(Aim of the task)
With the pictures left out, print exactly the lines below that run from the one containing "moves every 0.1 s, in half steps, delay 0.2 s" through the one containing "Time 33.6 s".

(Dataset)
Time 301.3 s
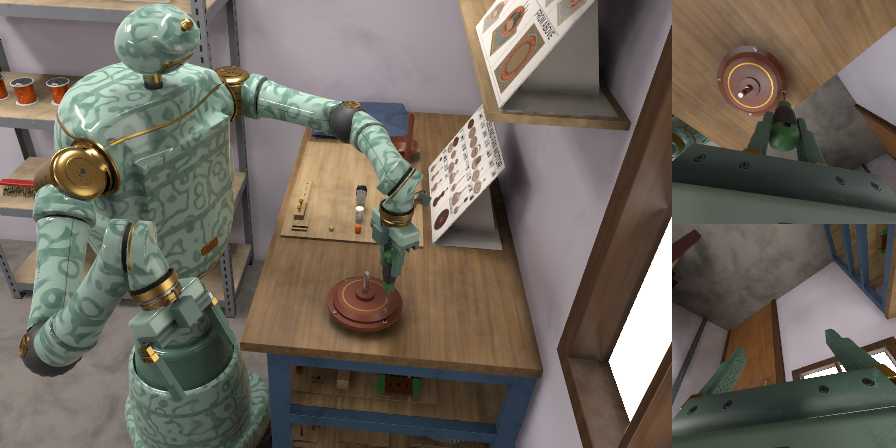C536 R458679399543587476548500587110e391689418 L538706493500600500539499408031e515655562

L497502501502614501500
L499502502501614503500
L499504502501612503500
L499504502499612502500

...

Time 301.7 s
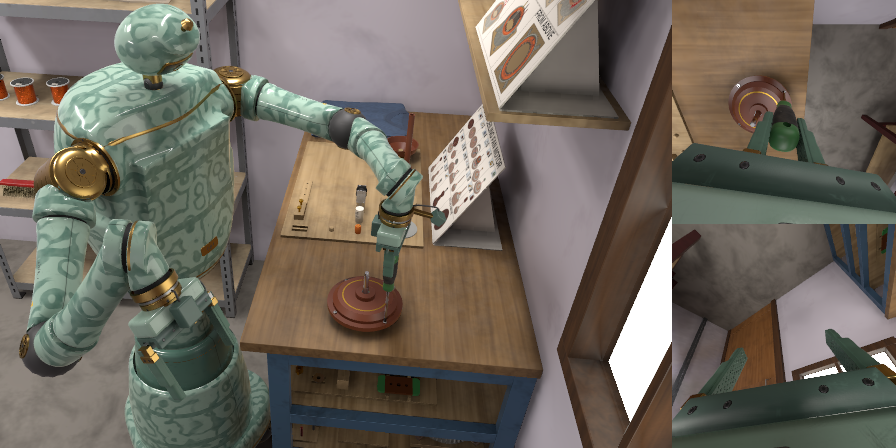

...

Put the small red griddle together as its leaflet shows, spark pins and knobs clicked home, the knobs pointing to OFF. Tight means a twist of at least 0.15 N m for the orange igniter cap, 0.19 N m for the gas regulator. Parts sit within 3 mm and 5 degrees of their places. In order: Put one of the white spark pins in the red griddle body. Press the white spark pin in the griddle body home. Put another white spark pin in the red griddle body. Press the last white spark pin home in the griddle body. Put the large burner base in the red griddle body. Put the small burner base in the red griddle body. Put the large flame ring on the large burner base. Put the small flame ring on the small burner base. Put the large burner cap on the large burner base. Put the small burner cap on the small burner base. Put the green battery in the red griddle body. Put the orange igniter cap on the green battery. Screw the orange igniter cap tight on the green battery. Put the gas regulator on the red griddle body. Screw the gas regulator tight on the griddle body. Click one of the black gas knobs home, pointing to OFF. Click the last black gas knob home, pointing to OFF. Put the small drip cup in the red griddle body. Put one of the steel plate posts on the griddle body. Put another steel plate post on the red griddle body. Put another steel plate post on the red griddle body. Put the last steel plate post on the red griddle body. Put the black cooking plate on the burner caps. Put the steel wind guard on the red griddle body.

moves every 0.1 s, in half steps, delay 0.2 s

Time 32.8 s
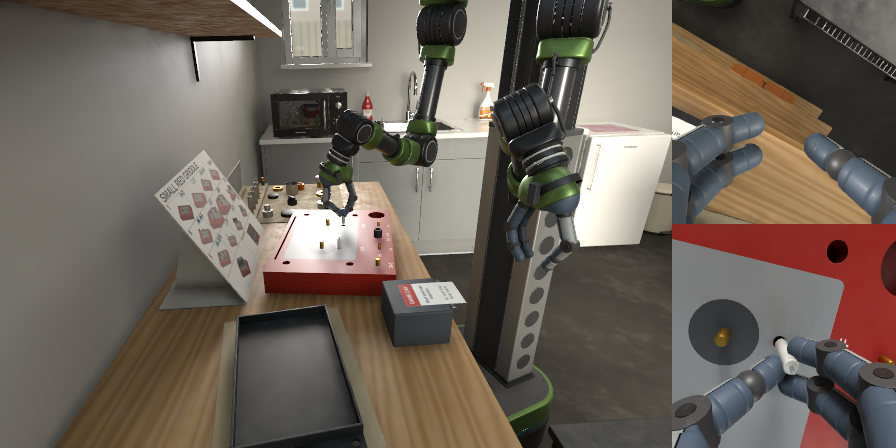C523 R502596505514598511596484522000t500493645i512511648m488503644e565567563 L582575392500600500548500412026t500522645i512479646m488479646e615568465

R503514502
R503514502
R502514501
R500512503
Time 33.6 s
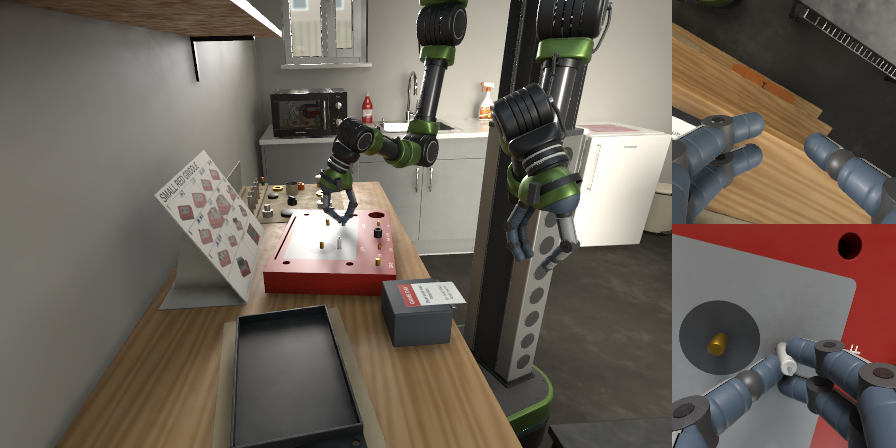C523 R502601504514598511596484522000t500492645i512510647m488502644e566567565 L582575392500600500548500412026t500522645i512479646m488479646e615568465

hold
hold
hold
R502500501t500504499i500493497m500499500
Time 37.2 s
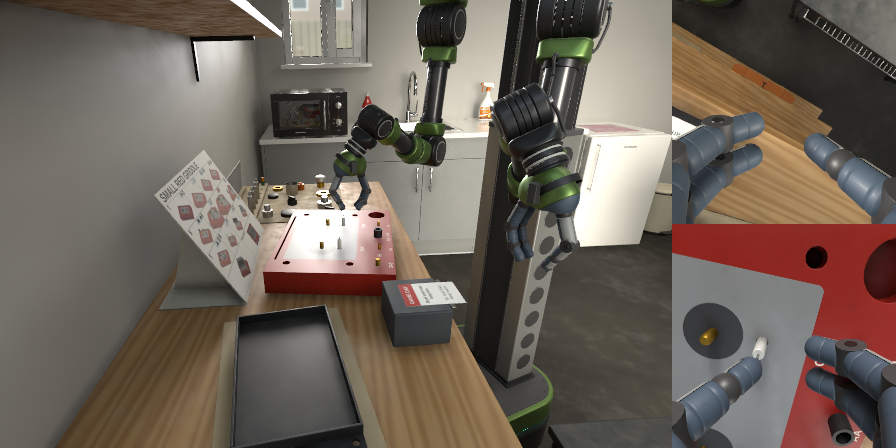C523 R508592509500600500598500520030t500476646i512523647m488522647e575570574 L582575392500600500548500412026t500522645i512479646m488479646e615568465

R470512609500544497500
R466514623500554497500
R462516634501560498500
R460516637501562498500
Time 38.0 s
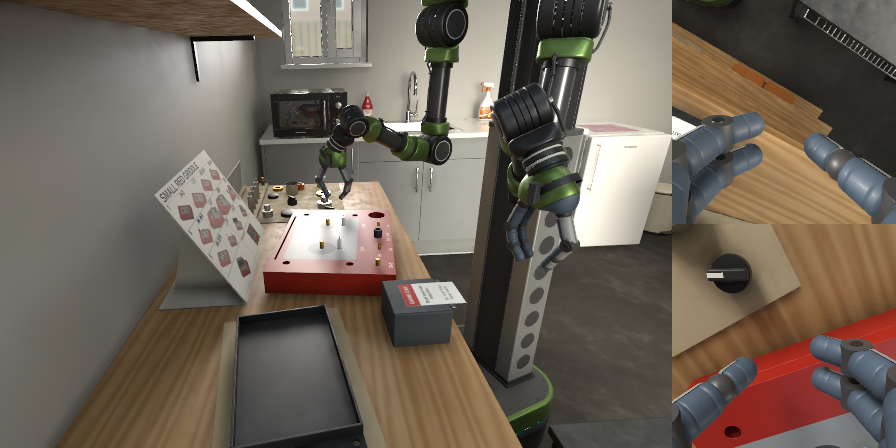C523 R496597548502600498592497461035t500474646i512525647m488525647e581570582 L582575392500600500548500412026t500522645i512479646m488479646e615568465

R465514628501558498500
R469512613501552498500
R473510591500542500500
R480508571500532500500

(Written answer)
moves every 0.1 s, in half steps, delay 0.2 s

Time 32.8 s
C523 R502596505514598511596484522000t500493645i512511648m488503644e565567563 L582575392500600500548500412026t500522645i512479646m488479646e615568465

R503514502
R503514502
R502514501
R500512503
Time 33.6 s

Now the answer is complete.